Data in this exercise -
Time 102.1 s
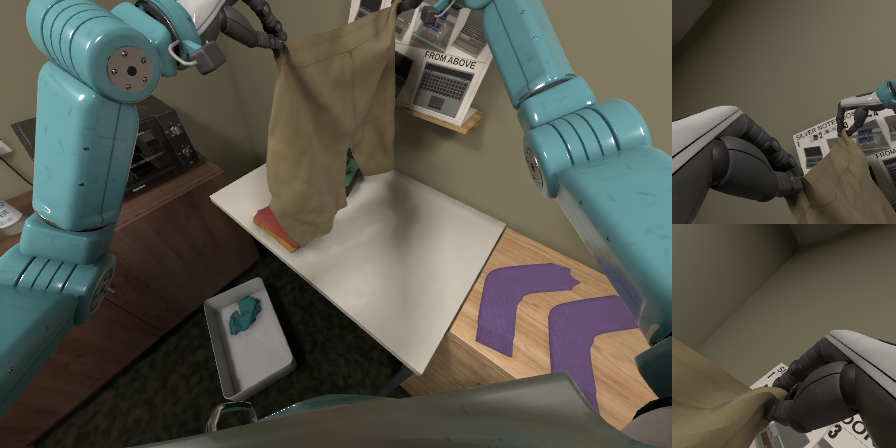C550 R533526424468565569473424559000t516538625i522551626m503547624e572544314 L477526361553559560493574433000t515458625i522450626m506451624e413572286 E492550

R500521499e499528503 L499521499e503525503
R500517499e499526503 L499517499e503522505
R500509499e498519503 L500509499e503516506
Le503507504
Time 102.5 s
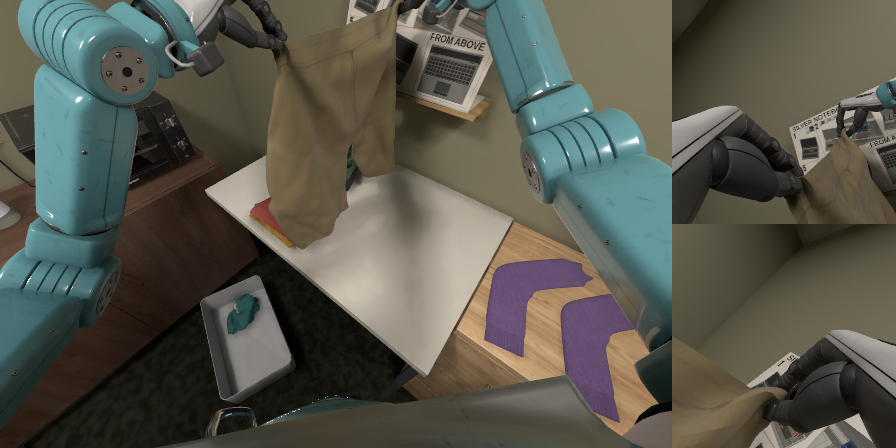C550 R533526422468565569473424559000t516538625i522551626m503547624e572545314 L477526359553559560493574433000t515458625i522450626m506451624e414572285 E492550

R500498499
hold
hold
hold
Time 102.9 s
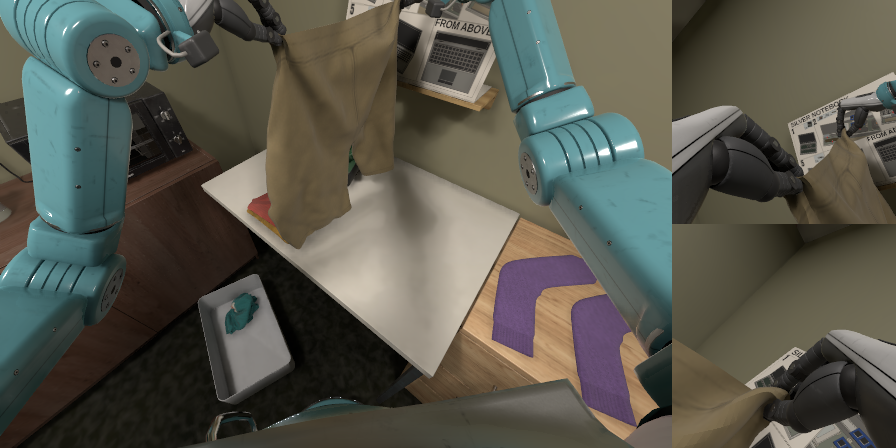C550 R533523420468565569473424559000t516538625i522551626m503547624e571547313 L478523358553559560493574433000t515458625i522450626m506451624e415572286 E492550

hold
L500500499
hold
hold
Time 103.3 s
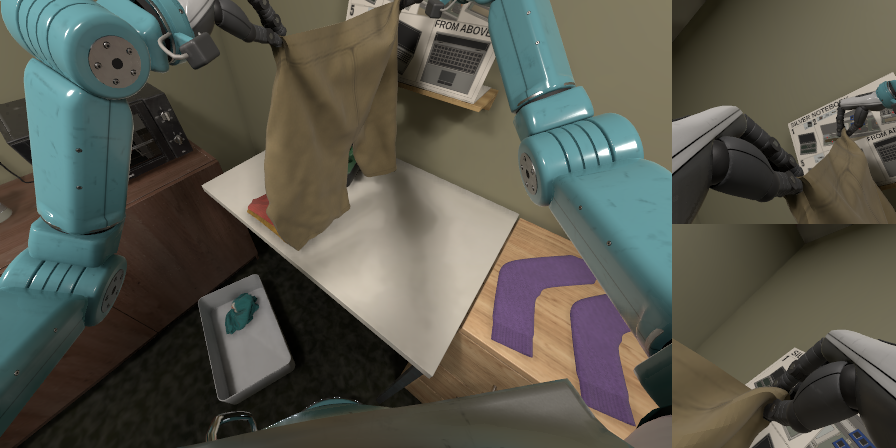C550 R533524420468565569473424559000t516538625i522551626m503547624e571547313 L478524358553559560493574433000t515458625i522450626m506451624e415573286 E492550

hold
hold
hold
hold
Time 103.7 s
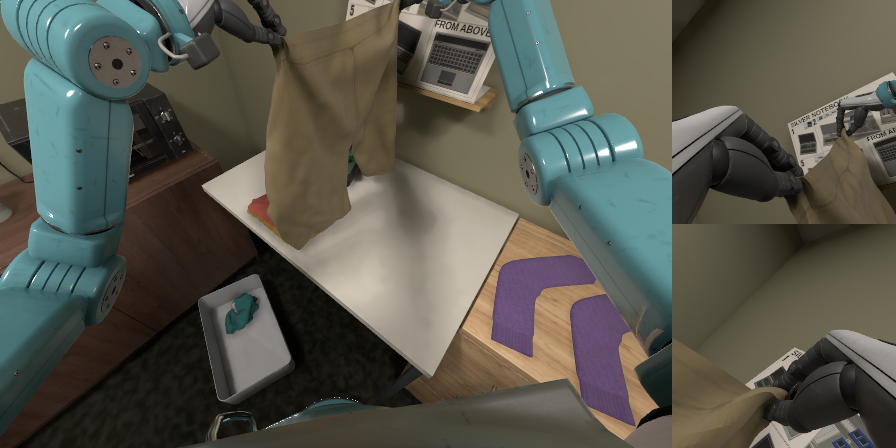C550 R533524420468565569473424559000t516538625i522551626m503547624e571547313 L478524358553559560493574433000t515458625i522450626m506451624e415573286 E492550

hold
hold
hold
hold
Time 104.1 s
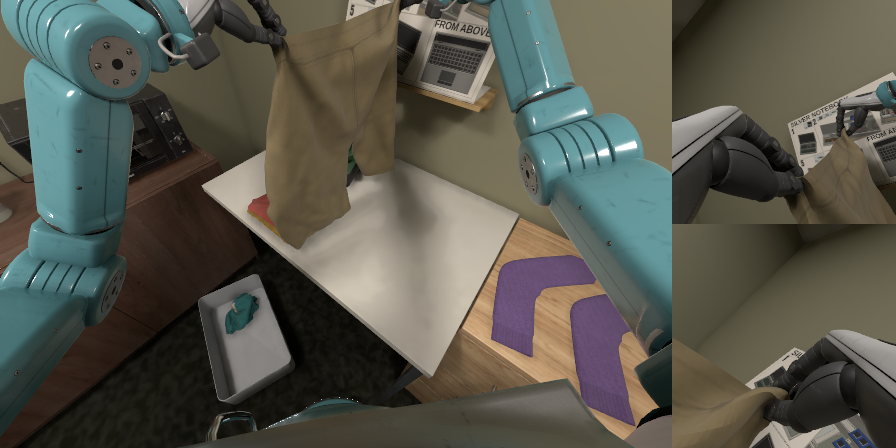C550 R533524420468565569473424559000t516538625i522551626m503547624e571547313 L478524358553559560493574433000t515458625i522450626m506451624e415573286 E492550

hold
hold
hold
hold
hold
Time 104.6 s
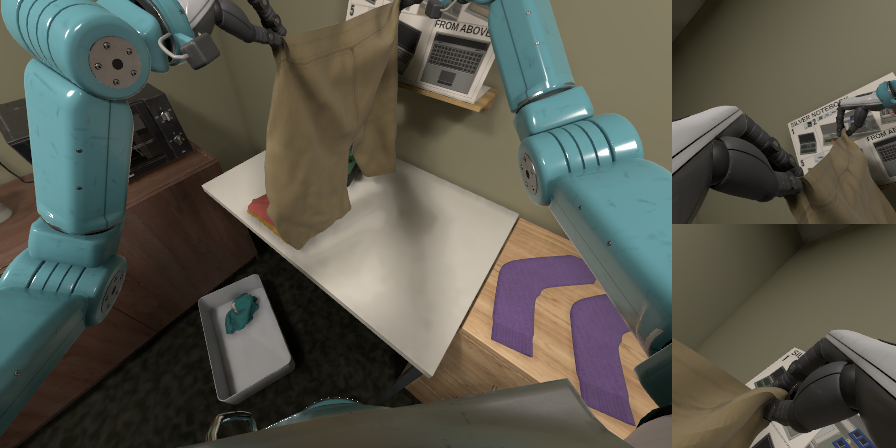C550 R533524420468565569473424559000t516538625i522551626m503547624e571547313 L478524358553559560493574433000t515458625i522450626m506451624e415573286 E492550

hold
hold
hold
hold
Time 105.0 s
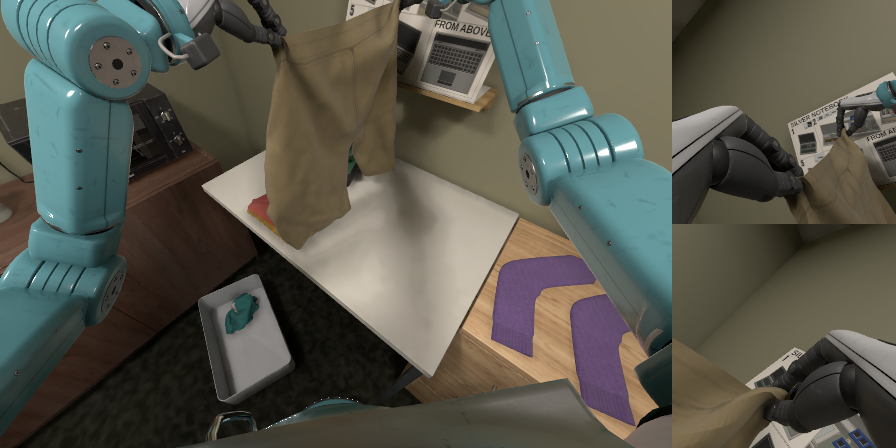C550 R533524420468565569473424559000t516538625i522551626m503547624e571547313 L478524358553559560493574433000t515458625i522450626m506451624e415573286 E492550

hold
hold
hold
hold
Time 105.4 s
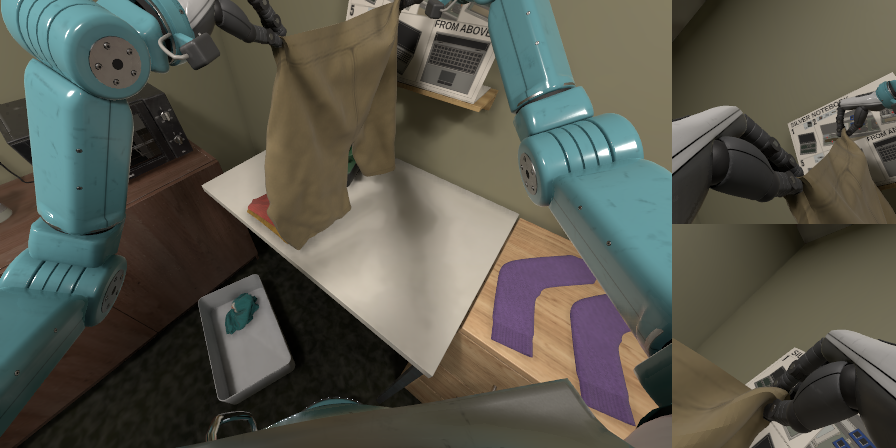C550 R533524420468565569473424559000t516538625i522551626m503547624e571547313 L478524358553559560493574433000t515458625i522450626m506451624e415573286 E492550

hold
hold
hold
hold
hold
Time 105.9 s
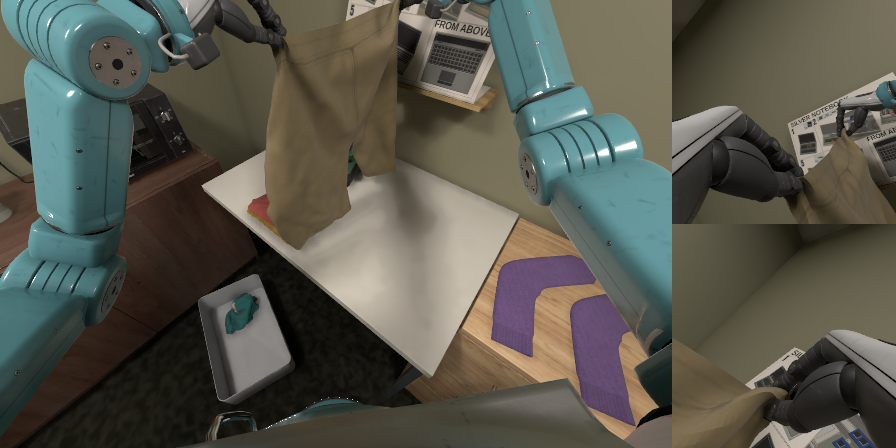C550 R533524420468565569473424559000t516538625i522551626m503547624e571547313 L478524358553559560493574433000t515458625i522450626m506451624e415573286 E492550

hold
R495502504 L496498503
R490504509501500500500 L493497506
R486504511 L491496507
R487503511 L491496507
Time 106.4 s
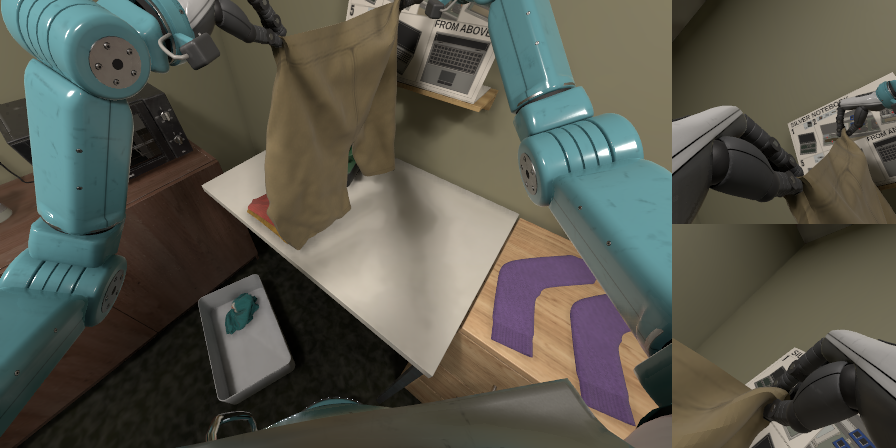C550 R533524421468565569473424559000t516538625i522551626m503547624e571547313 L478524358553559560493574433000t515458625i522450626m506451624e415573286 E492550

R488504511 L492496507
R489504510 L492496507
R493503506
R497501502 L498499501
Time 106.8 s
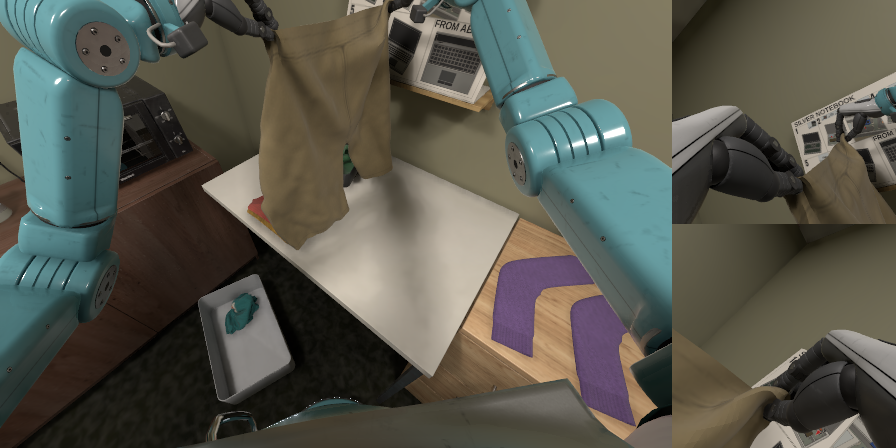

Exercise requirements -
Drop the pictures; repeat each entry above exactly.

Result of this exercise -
Time 102.1 s
C550 R533526424468565569473424559000t516538625i522551626m503547624e572544314 L477526361553559560493574433000t515458625i522450626m506451624e413572286 E492550

R500521499e499528503 L499521499e503525503
R500517499e499526503 L499517499e503522505
R500509499e498519503 L500509499e503516506
Le503507504
Time 102.5 s
C550 R533526422468565569473424559000t516538625i522551626m503547624e572545314 L477526359553559560493574433000t515458625i522450626m506451624e414572285 E492550

R500498499
hold
hold
hold
Time 102.9 s
C550 R533523420468565569473424559000t516538625i522551626m503547624e571547313 L478523358553559560493574433000t515458625i522450626m506451624e415572286 E492550

hold
L500500499
hold
hold
Time 103.3 s
C550 R533524420468565569473424559000t516538625i522551626m503547624e571547313 L478524358553559560493574433000t515458625i522450626m506451624e415573286 E492550

hold
hold
hold
hold
Time 103.7 s
C550 R533524420468565569473424559000t516538625i522551626m503547624e571547313 L478524358553559560493574433000t515458625i522450626m506451624e415573286 E492550

hold
hold
hold
hold
Time 104.1 s
C550 R533524420468565569473424559000t516538625i522551626m503547624e571547313 L478524358553559560493574433000t515458625i522450626m506451624e415573286 E492550

hold
hold
hold
hold
hold
Time 104.6 s
C550 R533524420468565569473424559000t516538625i522551626m503547624e571547313 L478524358553559560493574433000t515458625i522450626m506451624e415573286 E492550

hold
hold
hold
hold
Time 105.0 s
C550 R533524420468565569473424559000t516538625i522551626m503547624e571547313 L478524358553559560493574433000t515458625i522450626m506451624e415573286 E492550

hold
hold
hold
hold
Time 105.4 s
C550 R533524420468565569473424559000t516538625i522551626m503547624e571547313 L478524358553559560493574433000t515458625i522450626m506451624e415573286 E492550

hold
hold
hold
hold
hold
Time 105.9 s
C550 R533524420468565569473424559000t516538625i522551626m503547624e571547313 L478524358553559560493574433000t515458625i522450626m506451624e415573286 E492550

hold
R495502504 L496498503
R490504509501500500500 L493497506
R486504511 L491496507
R487503511 L491496507
Time 106.4 s
C550 R533524421468565569473424559000t516538625i522551626m503547624e571547313 L478524358553559560493574433000t515458625i522450626m506451624e415573286 E492550

R488504511 L492496507
R489504510 L492496507
R493503506
R497501502 L498499501
Time 106.8 s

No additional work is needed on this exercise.